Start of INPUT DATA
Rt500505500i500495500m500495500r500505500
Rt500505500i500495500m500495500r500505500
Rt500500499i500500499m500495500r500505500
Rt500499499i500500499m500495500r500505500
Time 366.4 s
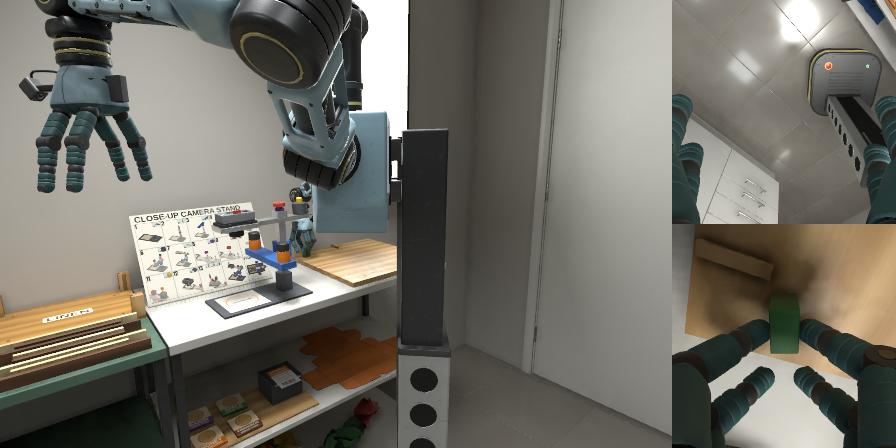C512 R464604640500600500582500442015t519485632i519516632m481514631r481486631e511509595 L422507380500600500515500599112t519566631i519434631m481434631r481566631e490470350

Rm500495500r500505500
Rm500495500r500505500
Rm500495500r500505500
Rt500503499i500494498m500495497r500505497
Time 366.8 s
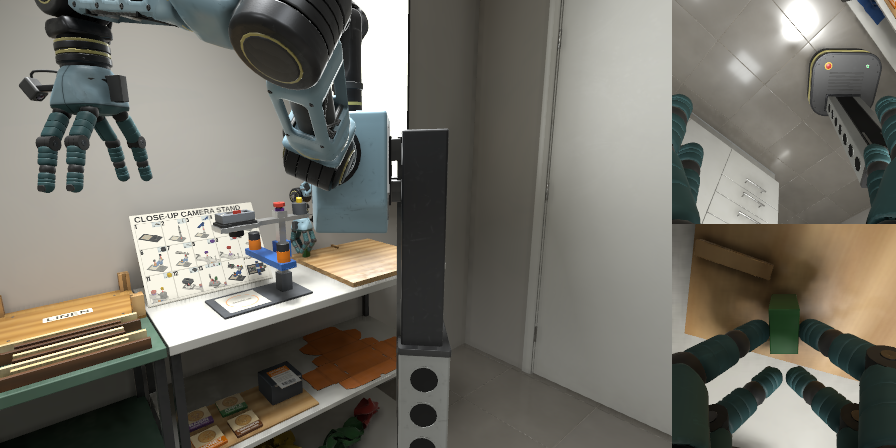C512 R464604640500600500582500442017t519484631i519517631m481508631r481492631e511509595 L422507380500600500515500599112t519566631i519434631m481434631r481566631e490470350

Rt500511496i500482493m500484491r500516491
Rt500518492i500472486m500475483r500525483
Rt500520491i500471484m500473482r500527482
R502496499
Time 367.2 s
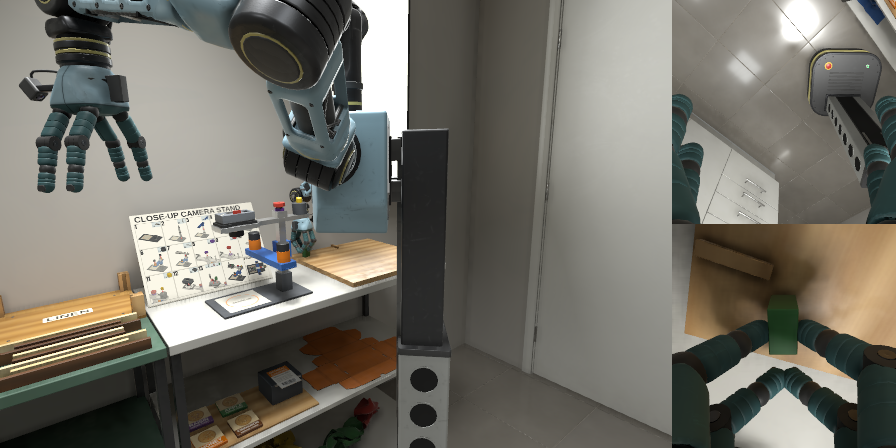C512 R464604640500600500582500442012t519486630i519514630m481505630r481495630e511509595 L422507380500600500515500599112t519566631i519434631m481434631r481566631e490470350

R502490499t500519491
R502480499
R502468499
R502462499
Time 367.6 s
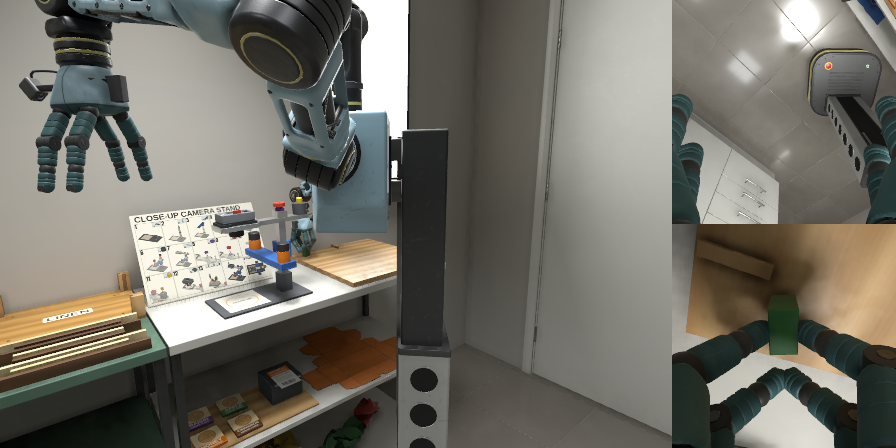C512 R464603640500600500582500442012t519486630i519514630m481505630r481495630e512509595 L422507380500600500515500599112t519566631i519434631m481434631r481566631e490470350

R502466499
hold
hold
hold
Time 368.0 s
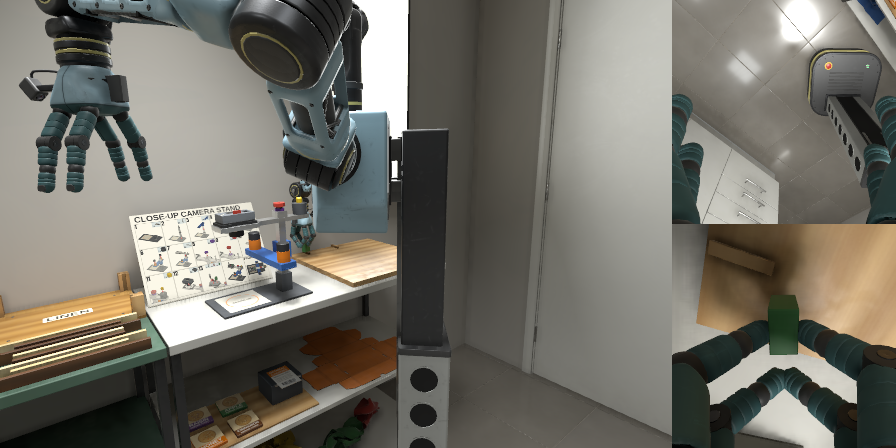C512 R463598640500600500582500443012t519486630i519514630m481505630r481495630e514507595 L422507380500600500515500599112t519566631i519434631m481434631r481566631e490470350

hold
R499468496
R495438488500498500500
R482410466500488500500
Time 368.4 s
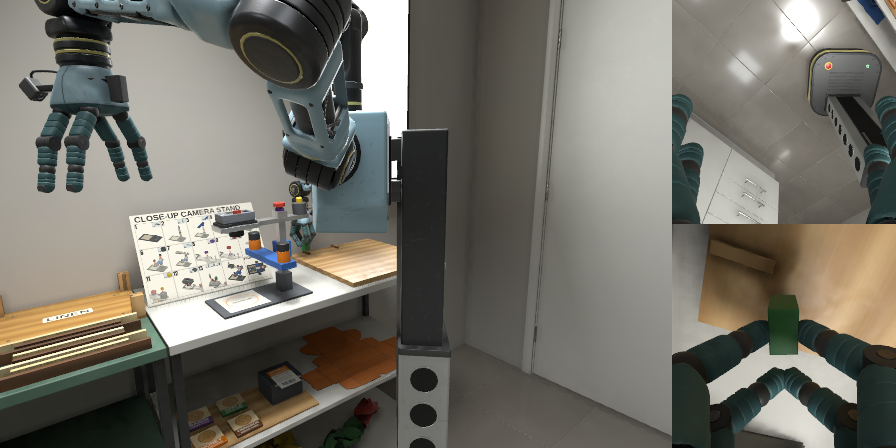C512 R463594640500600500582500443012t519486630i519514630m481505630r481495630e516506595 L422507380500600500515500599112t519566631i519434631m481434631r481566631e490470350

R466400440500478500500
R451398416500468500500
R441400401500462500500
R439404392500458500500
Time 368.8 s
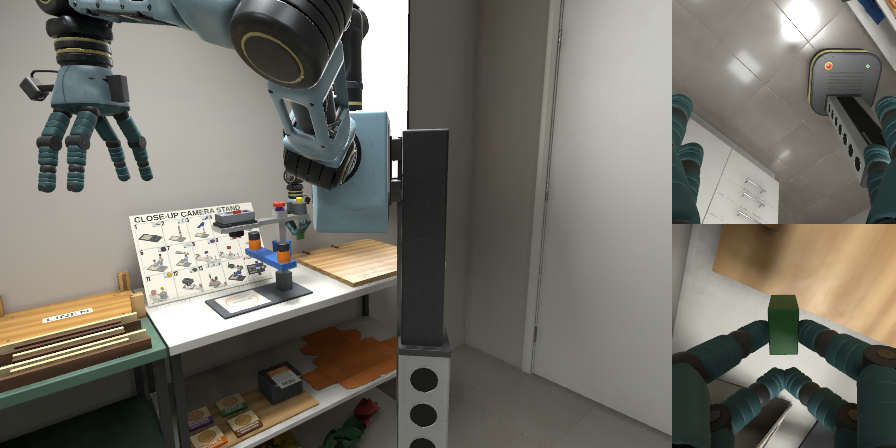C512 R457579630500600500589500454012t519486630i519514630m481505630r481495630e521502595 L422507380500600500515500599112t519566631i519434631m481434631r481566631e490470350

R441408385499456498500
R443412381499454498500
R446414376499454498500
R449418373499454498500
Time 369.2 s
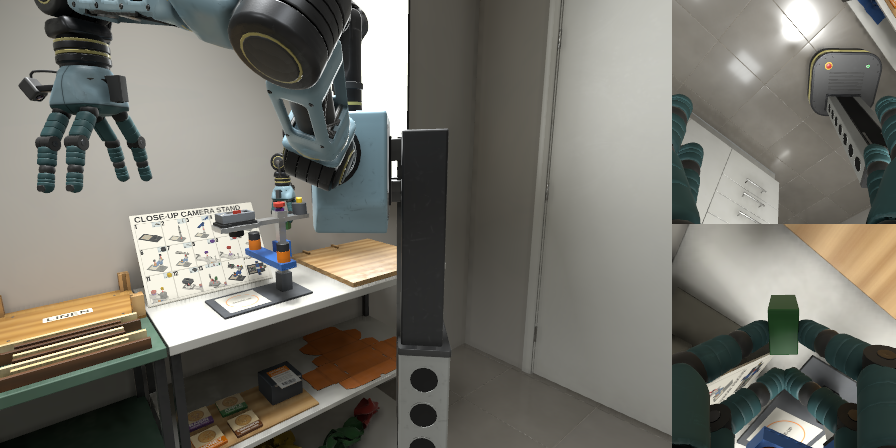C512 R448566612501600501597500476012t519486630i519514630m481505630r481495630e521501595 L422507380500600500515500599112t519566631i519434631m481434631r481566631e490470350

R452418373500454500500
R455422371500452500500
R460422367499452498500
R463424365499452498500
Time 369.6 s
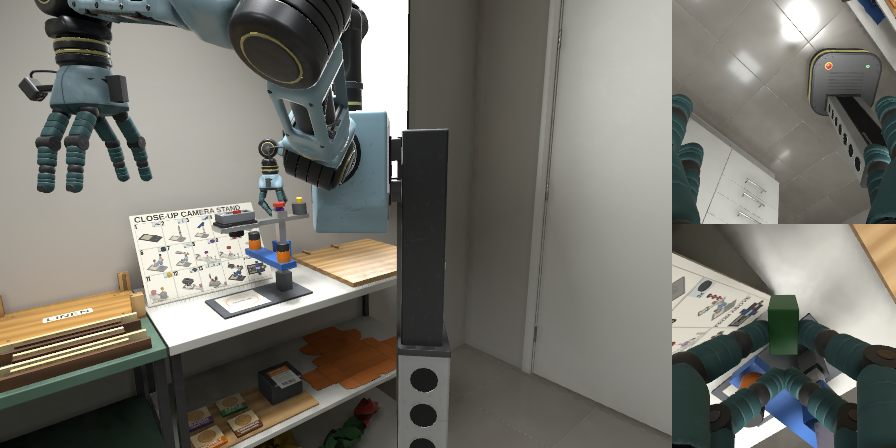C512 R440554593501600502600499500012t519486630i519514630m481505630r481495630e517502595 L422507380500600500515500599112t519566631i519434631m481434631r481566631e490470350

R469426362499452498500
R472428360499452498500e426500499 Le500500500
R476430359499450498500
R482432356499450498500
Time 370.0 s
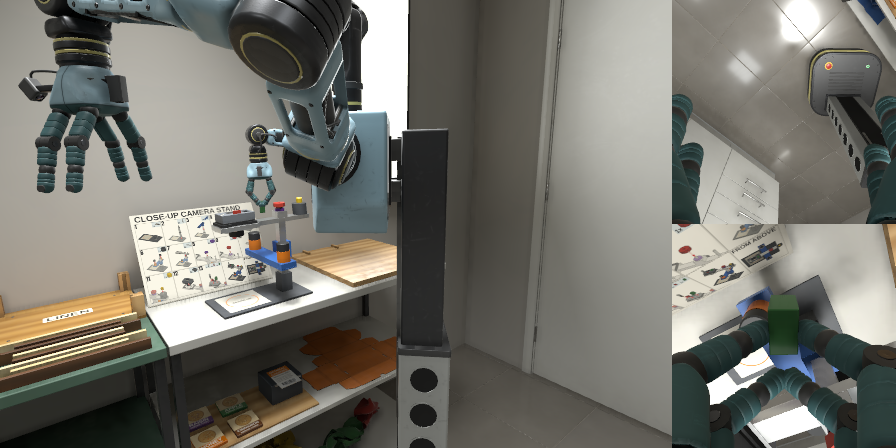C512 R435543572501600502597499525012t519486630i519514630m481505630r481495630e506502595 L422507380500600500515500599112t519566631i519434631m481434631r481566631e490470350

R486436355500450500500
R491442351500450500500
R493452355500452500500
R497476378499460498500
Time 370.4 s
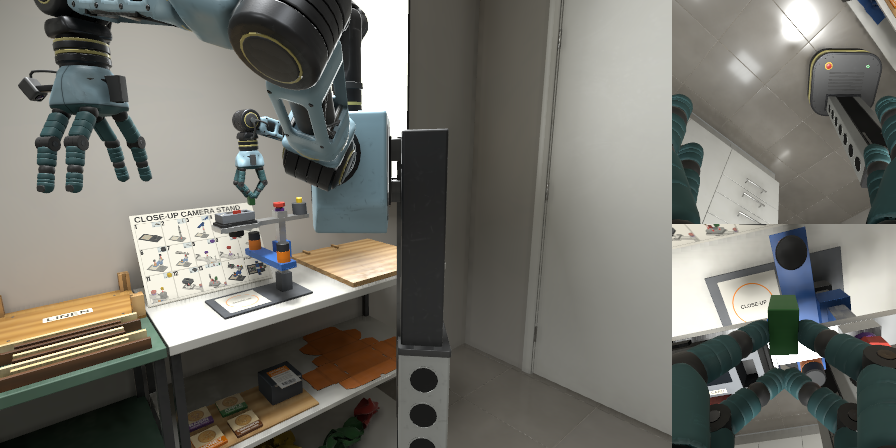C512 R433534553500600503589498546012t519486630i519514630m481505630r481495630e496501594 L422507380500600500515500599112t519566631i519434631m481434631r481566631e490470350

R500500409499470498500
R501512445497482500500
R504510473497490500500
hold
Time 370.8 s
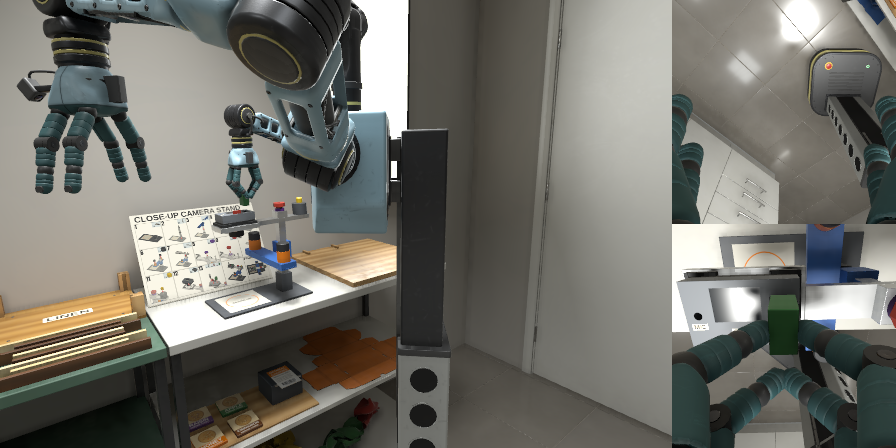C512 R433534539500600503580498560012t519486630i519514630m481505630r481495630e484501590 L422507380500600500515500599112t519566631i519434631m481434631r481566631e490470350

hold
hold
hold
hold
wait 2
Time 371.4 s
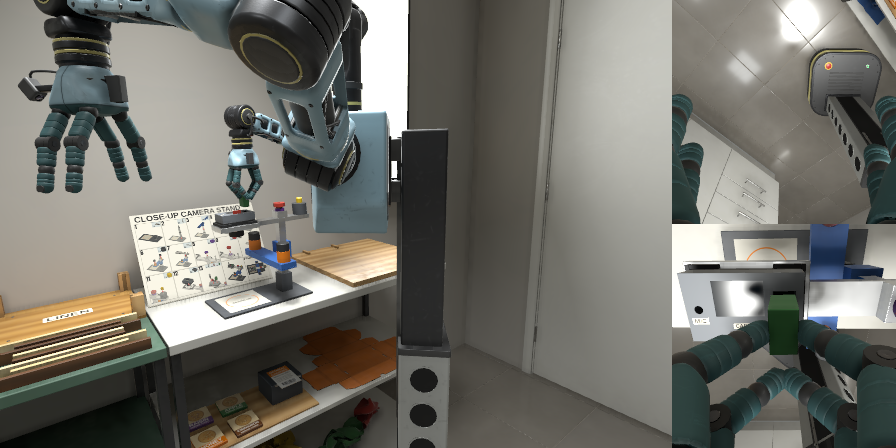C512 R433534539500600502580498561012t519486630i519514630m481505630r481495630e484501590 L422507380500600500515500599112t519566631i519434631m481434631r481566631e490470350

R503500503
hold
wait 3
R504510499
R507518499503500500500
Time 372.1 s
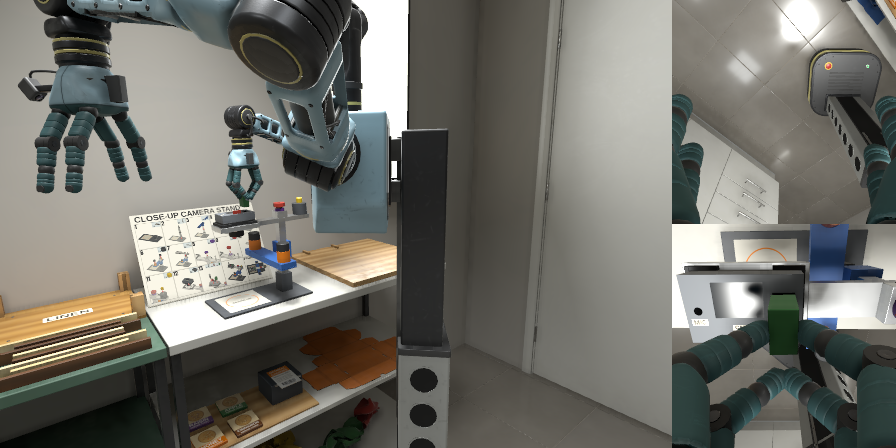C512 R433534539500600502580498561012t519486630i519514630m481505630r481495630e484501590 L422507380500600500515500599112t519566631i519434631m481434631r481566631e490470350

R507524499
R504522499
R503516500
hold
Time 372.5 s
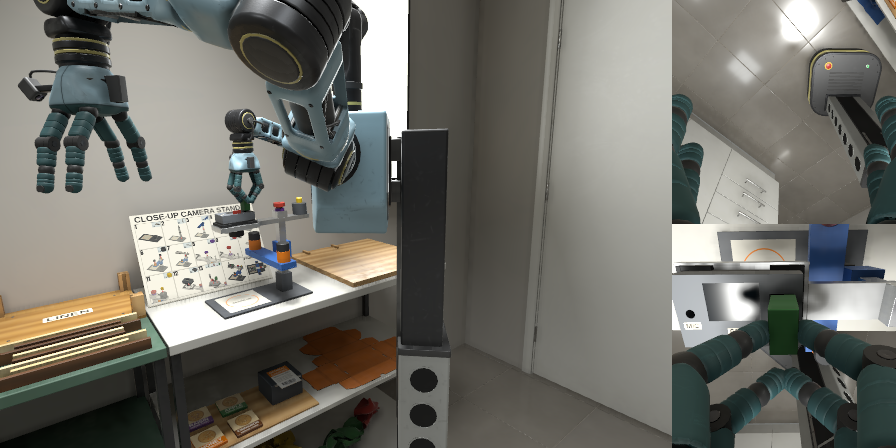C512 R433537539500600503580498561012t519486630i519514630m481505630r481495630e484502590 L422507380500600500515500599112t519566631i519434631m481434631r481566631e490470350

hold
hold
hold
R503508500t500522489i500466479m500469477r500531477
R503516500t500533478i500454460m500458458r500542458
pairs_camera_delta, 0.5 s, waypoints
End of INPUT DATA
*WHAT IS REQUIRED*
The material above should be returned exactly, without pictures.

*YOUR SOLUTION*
Rt500505500i500495500m500495500r500505500
Rt500505500i500495500m500495500r500505500
Rt500500499i500500499m500495500r500505500
Rt500499499i500500499m500495500r500505500
Time 366.4 s
C512 R464604640500600500582500442015t519485632i519516632m481514631r481486631e511509595 L422507380500600500515500599112t519566631i519434631m481434631r481566631e490470350

Rm500495500r500505500
Rm500495500r500505500
Rm500495500r500505500
Rt500503499i500494498m500495497r500505497
Time 366.8 s
C512 R464604640500600500582500442017t519484631i519517631m481508631r481492631e511509595 L422507380500600500515500599112t519566631i519434631m481434631r481566631e490470350

Rt500511496i500482493m500484491r500516491
Rt500518492i500472486m500475483r500525483
Rt500520491i500471484m500473482r500527482
R502496499
Time 367.2 s
C512 R464604640500600500582500442012t519486630i519514630m481505630r481495630e511509595 L422507380500600500515500599112t519566631i519434631m481434631r481566631e490470350

R502490499t500519491
R502480499
R502468499
R502462499
Time 367.6 s
C512 R464603640500600500582500442012t519486630i519514630m481505630r481495630e512509595 L422507380500600500515500599112t519566631i519434631m481434631r481566631e490470350

R502466499
hold
hold
hold
Time 368.0 s
C512 R463598640500600500582500443012t519486630i519514630m481505630r481495630e514507595 L422507380500600500515500599112t519566631i519434631m481434631r481566631e490470350

hold
R499468496
R495438488500498500500
R482410466500488500500
Time 368.4 s
C512 R463594640500600500582500443012t519486630i519514630m481505630r481495630e516506595 L422507380500600500515500599112t519566631i519434631m481434631r481566631e490470350

R466400440500478500500
R451398416500468500500
R441400401500462500500
R439404392500458500500
Time 368.8 s
C512 R457579630500600500589500454012t519486630i519514630m481505630r481495630e521502595 L422507380500600500515500599112t519566631i519434631m481434631r481566631e490470350

R441408385499456498500
R443412381499454498500
R446414376499454498500
R449418373499454498500
Time 369.2 s
C512 R448566612501600501597500476012t519486630i519514630m481505630r481495630e521501595 L422507380500600500515500599112t519566631i519434631m481434631r481566631e490470350

R452418373500454500500
R455422371500452500500
R460422367499452498500
R463424365499452498500
Time 369.6 s
C512 R440554593501600502600499500012t519486630i519514630m481505630r481495630e517502595 L422507380500600500515500599112t519566631i519434631m481434631r481566631e490470350

R469426362499452498500
R472428360499452498500e426500499 Le500500500
R476430359499450498500
R482432356499450498500
Time 370.0 s
C512 R435543572501600502597499525012t519486630i519514630m481505630r481495630e506502595 L422507380500600500515500599112t519566631i519434631m481434631r481566631e490470350

R486436355500450500500
R491442351500450500500
R493452355500452500500
R497476378499460498500
Time 370.4 s
C512 R433534553500600503589498546012t519486630i519514630m481505630r481495630e496501594 L422507380500600500515500599112t519566631i519434631m481434631r481566631e490470350

R500500409499470498500
R501512445497482500500
R504510473497490500500
hold
Time 370.8 s
C512 R433534539500600503580498560012t519486630i519514630m481505630r481495630e484501590 L422507380500600500515500599112t519566631i519434631m481434631r481566631e490470350

hold
hold
hold
hold
wait 2
Time 371.4 s
C512 R433534539500600502580498561012t519486630i519514630m481505630r481495630e484501590 L422507380500600500515500599112t519566631i519434631m481434631r481566631e490470350

R503500503
hold
wait 3
R504510499
R507518499503500500500
Time 372.1 s
C512 R433534539500600502580498561012t519486630i519514630m481505630r481495630e484501590 L422507380500600500515500599112t519566631i519434631m481434631r481566631e490470350

R507524499
R504522499
R503516500
hold
Time 372.5 s
C512 R433537539500600503580498561012t519486630i519514630m481505630r481495630e484502590 L422507380500600500515500599112t519566631i519434631m481434631r481566631e490470350

hold
hold
hold
R503508500t500522489i500466479m500469477r500531477
R503516500t500533478i500454460m500458458r500542458
pairs_camera_delta, 0.5 s, waypoints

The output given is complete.